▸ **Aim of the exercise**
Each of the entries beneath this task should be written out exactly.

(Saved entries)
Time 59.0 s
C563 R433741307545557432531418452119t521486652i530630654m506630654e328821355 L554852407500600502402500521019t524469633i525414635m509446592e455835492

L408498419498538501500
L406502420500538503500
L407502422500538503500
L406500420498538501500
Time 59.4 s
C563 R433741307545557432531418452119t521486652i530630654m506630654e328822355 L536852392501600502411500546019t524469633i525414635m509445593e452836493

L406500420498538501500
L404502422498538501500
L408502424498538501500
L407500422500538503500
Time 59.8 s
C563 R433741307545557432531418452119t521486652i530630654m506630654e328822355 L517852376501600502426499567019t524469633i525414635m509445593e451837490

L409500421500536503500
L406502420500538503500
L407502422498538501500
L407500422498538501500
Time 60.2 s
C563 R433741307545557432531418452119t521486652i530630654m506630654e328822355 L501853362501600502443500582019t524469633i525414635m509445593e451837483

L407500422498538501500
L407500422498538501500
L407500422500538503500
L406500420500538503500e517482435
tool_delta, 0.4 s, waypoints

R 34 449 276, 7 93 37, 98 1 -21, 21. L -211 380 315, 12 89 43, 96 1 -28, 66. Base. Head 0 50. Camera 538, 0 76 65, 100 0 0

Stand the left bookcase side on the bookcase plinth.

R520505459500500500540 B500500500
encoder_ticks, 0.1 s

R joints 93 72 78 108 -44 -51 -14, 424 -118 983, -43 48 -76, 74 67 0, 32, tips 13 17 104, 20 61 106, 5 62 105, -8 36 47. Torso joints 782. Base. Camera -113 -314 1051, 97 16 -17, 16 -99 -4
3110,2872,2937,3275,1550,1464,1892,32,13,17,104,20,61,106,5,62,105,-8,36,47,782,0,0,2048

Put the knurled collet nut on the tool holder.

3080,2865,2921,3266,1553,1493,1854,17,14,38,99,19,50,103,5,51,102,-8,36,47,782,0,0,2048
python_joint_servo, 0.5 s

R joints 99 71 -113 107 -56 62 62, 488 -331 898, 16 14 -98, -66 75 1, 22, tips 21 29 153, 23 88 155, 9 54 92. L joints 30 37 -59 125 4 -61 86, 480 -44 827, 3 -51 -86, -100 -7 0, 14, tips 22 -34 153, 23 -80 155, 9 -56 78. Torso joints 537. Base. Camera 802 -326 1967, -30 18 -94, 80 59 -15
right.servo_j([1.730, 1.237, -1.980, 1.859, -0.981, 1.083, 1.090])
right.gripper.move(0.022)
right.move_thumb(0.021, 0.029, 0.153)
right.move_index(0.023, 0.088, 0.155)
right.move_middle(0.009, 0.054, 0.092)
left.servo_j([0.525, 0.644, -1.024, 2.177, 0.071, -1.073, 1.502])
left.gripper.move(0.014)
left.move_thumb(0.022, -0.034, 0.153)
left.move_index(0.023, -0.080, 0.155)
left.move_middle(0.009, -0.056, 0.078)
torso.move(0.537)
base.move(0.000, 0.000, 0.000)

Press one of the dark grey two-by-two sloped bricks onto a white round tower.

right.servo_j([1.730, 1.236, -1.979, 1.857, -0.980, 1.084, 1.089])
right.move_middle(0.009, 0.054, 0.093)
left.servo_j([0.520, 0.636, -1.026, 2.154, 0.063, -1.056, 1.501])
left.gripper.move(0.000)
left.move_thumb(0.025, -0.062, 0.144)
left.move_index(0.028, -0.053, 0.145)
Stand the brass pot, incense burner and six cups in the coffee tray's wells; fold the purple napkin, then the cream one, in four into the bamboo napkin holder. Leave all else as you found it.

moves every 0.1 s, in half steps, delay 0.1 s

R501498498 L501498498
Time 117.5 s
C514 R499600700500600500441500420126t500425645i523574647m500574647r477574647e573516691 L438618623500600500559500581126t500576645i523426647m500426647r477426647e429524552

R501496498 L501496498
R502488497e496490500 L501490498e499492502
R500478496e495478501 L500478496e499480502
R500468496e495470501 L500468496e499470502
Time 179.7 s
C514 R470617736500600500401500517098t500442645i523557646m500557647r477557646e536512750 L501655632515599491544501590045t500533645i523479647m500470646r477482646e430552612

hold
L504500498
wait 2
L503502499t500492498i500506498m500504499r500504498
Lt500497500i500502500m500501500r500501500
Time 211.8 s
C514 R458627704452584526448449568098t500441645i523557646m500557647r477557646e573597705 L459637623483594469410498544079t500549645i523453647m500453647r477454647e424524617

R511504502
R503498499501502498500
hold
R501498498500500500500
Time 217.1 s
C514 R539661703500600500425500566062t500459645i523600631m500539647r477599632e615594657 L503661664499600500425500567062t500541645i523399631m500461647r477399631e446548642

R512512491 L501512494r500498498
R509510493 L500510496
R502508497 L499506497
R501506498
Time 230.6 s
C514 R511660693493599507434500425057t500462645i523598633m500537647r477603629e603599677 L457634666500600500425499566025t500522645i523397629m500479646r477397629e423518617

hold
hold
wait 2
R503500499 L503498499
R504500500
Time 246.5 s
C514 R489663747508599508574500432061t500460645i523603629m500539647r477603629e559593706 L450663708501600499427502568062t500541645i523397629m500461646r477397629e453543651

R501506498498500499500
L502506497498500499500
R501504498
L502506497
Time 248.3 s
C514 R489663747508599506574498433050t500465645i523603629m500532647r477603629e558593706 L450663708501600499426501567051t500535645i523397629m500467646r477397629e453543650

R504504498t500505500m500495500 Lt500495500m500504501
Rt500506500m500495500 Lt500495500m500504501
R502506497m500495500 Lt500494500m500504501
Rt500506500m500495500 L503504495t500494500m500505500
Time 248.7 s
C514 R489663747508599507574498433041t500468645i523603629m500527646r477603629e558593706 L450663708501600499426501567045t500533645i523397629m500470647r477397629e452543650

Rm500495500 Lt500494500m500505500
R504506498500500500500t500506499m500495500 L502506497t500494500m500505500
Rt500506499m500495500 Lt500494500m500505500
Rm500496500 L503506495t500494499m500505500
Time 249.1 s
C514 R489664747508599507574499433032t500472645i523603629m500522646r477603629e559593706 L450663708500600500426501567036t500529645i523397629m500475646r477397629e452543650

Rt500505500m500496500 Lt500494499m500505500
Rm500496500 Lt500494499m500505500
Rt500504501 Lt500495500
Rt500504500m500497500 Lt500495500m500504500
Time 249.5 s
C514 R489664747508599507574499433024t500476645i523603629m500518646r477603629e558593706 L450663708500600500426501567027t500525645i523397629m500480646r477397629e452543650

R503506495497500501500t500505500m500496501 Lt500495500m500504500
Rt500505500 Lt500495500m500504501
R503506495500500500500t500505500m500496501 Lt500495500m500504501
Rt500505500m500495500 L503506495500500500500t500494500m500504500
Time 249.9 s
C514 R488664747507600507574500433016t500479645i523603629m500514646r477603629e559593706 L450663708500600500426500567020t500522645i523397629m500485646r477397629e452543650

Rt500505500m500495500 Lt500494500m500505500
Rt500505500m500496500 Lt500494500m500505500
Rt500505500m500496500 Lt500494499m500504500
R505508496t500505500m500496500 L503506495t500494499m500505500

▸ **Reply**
Time 59.0 s
C563 R433741307545557432531418452119t521486652i530630654m506630654e328821355 L554852407500600502402500521019t524469633i525414635m509446592e455835492

L408498419498538501500
L406502420500538503500
L407502422500538503500
L406500420498538501500
Time 59.4 s
C563 R433741307545557432531418452119t521486652i530630654m506630654e328822355 L536852392501600502411500546019t524469633i525414635m509445593e452836493

L406500420498538501500
L404502422498538501500
L408502424498538501500
L407500422500538503500
Time 59.8 s
C563 R433741307545557432531418452119t521486652i530630654m506630654e328822355 L517852376501600502426499567019t524469633i525414635m509445593e451837490

L409500421500536503500
L406502420500538503500
L407502422498538501500
L407500422498538501500
Time 60.2 s
C563 R433741307545557432531418452119t521486652i530630654m506630654e328822355 L501853362501600502443500582019t524469633i525414635m509445593e451837483

L407500422498538501500
L407500422498538501500
L407500422500538503500
L406500420500538503500e517482435
tool_delta, 0.4 s, waypoints

R 34 449 276, 7 93 37, 98 1 -21, 21. L -211 380 315, 12 89 43, 96 1 -28, 66. Base. Head 0 50. Camera 538, 0 76 65, 100 0 0

Stand the left bookcase side on the bookcase plinth.

R520505459500500500540 B500500500
encoder_ticks, 0.1 s

R joints 93 72 78 108 -44 -51 -14, 424 -118 983, -43 48 -76, 74 67 0, 32, tips 13 17 104, 20 61 106, 5 62 105, -8 36 47. Torso joints 782. Base. Camera -113 -314 1051, 97 16 -17, 16 -99 -4
3110,2872,2937,3275,1550,1464,1892,32,13,17,104,20,61,106,5,62,105,-8,36,47,782,0,0,2048

Put the knurled collet nut on the tool holder.

3080,2865,2921,3266,1553,1493,1854,17,14,38,99,19,50,103,5,51,102,-8,36,47,782,0,0,2048
python_joint_servo, 0.5 s

R joints 99 71 -113 107 -56 62 62, 488 -331 898, 16 14 -98, -66 75 1, 22, tips 21 29 153, 23 88 155, 9 54 92. L joints 30 37 -59 125 4 -61 86, 480 -44 827, 3 -51 -86, -100 -7 0, 14, tips 22 -34 153, 23 -80 155, 9 -56 78. Torso joints 537. Base. Camera 802 -326 1967, -30 18 -94, 80 59 -15
right.servo_j([1.730, 1.237, -1.980, 1.859, -0.981, 1.083, 1.090])
right.gripper.move(0.022)
right.move_thumb(0.021, 0.029, 0.153)
right.move_index(0.023, 0.088, 0.155)
right.move_middle(0.009, 0.054, 0.092)
left.servo_j([0.525, 0.644, -1.024, 2.177, 0.071, -1.073, 1.502])
left.gripper.move(0.014)
left.move_thumb(0.022, -0.034, 0.153)
left.move_index(0.023, -0.080, 0.155)
left.move_middle(0.009, -0.056, 0.078)
torso.move(0.537)
base.move(0.000, 0.000, 0.000)

Press one of the dark grey two-by-two sloped bricks onto a white round tower.

right.servo_j([1.730, 1.236, -1.979, 1.857, -0.980, 1.084, 1.089])
right.move_middle(0.009, 0.054, 0.093)
left.servo_j([0.520, 0.636, -1.026, 2.154, 0.063, -1.056, 1.501])
left.gripper.move(0.000)
left.move_thumb(0.025, -0.062, 0.144)
left.move_index(0.028, -0.053, 0.145)
Stand the brass pot, incense burner and six cups in the coffee tray's wells; fold the purple napkin, then the cream one, in four into the bamboo napkin holder. Leave all else as you found it.

moves every 0.1 s, in half steps, delay 0.1 s

R501498498 L501498498
Time 117.5 s
C514 R499600700500600500441500420126t500425645i523574647m500574647r477574647e573516691 L438618623500600500559500581126t500576645i523426647m500426647r477426647e429524552

R501496498 L501496498
R502488497e496490500 L501490498e499492502
R500478496e495478501 L500478496e499480502
R500468496e495470501 L500468496e499470502
Time 179.7 s
C514 R470617736500600500401500517098t500442645i523557646m500557647r477557646e536512750 L501655632515599491544501590045t500533645i523479647m500470646r477482646e430552612

hold
L504500498
wait 2
L503502499t500492498i500506498m500504499r500504498
Lt500497500i500502500m500501500r500501500
Time 211.8 s
C514 R458627704452584526448449568098t500441645i523557646m500557647r477557646e573597705 L459637623483594469410498544079t500549645i523453647m500453647r477454647e424524617

R511504502
R503498499501502498500
hold
R501498498500500500500
Time 217.1 s
C514 R539661703500600500425500566062t500459645i523600631m500539647r477599632e615594657 L503661664499600500425500567062t500541645i523399631m500461647r477399631e446548642

R512512491 L501512494r500498498
R509510493 L500510496
R502508497 L499506497
R501506498
Time 230.6 s
C514 R511660693493599507434500425057t500462645i523598633m500537647r477603629e603599677 L457634666500600500425499566025t500522645i523397629m500479646r477397629e423518617

hold
hold
wait 2
R503500499 L503498499
R504500500
Time 246.5 s
C514 R489663747508599508574500432061t500460645i523603629m500539647r477603629e559593706 L450663708501600499427502568062t500541645i523397629m500461646r477397629e453543651

R501506498498500499500
L502506497498500499500
R501504498
L502506497
Time 248.3 s
C514 R489663747508599506574498433050t500465645i523603629m500532647r477603629e558593706 L450663708501600499426501567051t500535645i523397629m500467646r477397629e453543650

R504504498t500505500m500495500 Lt500495500m500504501
Rt500506500m500495500 Lt500495500m500504501
R502506497m500495500 Lt500494500m500504501
Rt500506500m500495500 L503504495t500494500m500505500
Time 248.7 s
C514 R489663747508599507574498433041t500468645i523603629m500527646r477603629e558593706 L450663708501600499426501567045t500533645i523397629m500470647r477397629e452543650

Rm500495500 Lt500494500m500505500
R504506498500500500500t500506499m500495500 L502506497t500494500m500505500
Rt500506499m500495500 Lt500494500m500505500
Rm500496500 L503506495t500494499m500505500
Time 249.1 s
C514 R489664747508599507574499433032t500472645i523603629m500522646r477603629e559593706 L450663708500600500426501567036t500529645i523397629m500475646r477397629e452543650

Rt500505500m500496500 Lt500494499m500505500
Rm500496500 Lt500494499m500505500
Rt500504501 Lt500495500
Rt500504500m500497500 Lt500495500m500504500
Time 249.5 s
C514 R489664747508599507574499433024t500476645i523603629m500518646r477603629e558593706 L450663708500600500426501567027t500525645i523397629m500480646r477397629e452543650

R503506495497500501500t500505500m500496501 Lt500495500m500504500
Rt500505500 Lt500495500m500504501
R503506495500500500500t500505500m500496501 Lt500495500m500504501
Rt500505500m500495500 L503506495500500500500t500494500m500504500
Time 249.9 s
C514 R488664747507600507574500433016t500479645i523603629m500514646r477603629e559593706 L450663708500600500426500567020t500522645i523397629m500485646r477397629e452543650

Rt500505500m500495500 Lt500494500m500505500
Rt500505500m500496500 Lt500494500m500505500
Rt500505500m500496500 Lt500494499m500504500
R505508496t500505500m500496500 L503506495t500494499m500505500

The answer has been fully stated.